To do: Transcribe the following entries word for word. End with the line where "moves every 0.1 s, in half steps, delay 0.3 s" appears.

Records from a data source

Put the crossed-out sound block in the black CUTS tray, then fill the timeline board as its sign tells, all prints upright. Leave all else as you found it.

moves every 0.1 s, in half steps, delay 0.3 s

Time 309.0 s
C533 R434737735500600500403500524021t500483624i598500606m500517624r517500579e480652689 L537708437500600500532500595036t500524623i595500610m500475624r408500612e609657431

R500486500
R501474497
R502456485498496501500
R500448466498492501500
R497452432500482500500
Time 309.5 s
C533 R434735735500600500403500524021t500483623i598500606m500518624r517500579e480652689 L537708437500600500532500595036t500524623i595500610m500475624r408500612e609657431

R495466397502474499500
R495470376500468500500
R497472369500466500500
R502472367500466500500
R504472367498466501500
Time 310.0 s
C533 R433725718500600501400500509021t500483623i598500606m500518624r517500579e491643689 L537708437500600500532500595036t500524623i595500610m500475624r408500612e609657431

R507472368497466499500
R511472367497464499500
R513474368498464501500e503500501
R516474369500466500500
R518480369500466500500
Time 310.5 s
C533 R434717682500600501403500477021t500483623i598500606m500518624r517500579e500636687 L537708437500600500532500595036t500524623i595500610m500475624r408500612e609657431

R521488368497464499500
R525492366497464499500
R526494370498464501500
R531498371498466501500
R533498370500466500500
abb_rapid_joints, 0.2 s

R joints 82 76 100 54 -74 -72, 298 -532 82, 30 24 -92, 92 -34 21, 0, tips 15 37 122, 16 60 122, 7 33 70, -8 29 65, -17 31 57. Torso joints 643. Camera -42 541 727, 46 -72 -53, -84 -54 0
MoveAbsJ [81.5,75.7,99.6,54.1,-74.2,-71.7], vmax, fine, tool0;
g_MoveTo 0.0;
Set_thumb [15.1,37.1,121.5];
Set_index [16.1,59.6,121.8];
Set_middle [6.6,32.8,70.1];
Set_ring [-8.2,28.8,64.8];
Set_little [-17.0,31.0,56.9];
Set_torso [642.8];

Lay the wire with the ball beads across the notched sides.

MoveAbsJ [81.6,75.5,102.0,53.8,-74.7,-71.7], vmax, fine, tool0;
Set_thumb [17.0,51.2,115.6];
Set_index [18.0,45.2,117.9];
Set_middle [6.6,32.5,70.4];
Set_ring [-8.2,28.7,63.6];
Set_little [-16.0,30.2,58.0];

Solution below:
Put the crossed-out sound block in the black CUTS tray, then fill the timeline board as its sign tells, all prints upright. Leave all else as you found it.

moves every 0.1 s, in half steps, delay 0.3 s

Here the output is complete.